There is a second bigger issue, which is also in my opinion of topic for now: I managed to send a second request to the plc before the first one was answered by the plc.

My 2 cents:

As far as I understand it, the S7 protocol would allow sending a "identifier" with each request, and you can expect to get that identifier back in the response from the PLC.

S7Net.Plus just always sends the same identifier (0 I believe) and does not check anything. We could check that, further increasing robustness.

But one fundamental limitation of the library certainly is that for the single socket we have per PLC, there can only be 1 request active during any time. Having multiple requests would require a fundemantally different architecture, and make things way way too complicated.

The appropriate solution for S7.NetPlus would be to either add some locks or at least be informative about it being neither multi-thread-safe nor truly suitable for unlocked async operations.

I personally have async locks available for the software where I integrated S7.NetPlus library, so did not encounter any of the problems. But I expect that specifically for users of the async api, this could lead to some confusion.

mycroes commented 4 years ago

I intent to add a threadsafe version that will lock internally. The disadvantage of async locks around the calls to S7NetPlus is that you also lock around message building and result parsing, while internal locking would only need to take care of the stream Read/Write. I do think related improvements should be made as well though, but either way it's something I plan to fix one way or the other.

scamille commented 4 years ago

I intent to add a threadsafe version that will lock internally. The disadvantage of async locks around the calls to S7NetPlus is that you also lock around message building and result parsing, while internal locking would only need to take care of the stream Read/Write. I do think related improvements should be made as well though, but either way it's something I plan to fix one way or the other.
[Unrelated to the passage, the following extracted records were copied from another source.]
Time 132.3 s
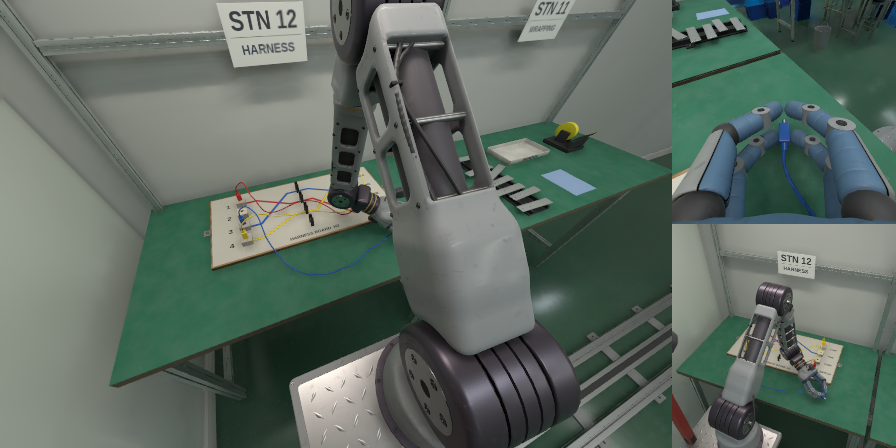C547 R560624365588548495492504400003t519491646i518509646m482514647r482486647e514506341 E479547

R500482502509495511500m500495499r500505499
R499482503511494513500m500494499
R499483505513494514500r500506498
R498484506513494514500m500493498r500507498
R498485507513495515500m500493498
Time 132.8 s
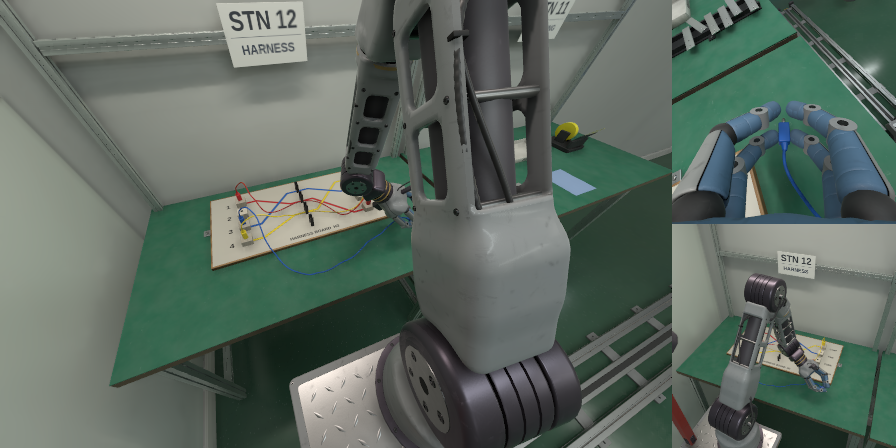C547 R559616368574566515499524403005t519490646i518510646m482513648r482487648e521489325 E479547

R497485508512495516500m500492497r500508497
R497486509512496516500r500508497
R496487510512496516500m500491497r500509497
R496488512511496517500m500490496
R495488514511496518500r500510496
I don't think internal locking will give you that big of a benefit. You certainly needs to put a single lock around each pair of request you send to the plc and the associated reponse. So except for large (>maxPDUSize), multi read/writes, there is probably not much you can do here instead of locking the whole thing.

Building request and parsing can be exluded sure, but that usually is really negligible anyway compared to the overall time required for any request over the network.

Jason-Jelks commented 3 years ago

It sounds like you are opening and communicating via a single channel connection. I certainly experienced this issue because we use the Class.cs function exclusively and are reading/writing blocks of 3000+ bytes at a time which can take a little bit longer to complete. I got around this by opening multiple channels to the PLC (max of simultaneous 31 channels, tested on S7-1200).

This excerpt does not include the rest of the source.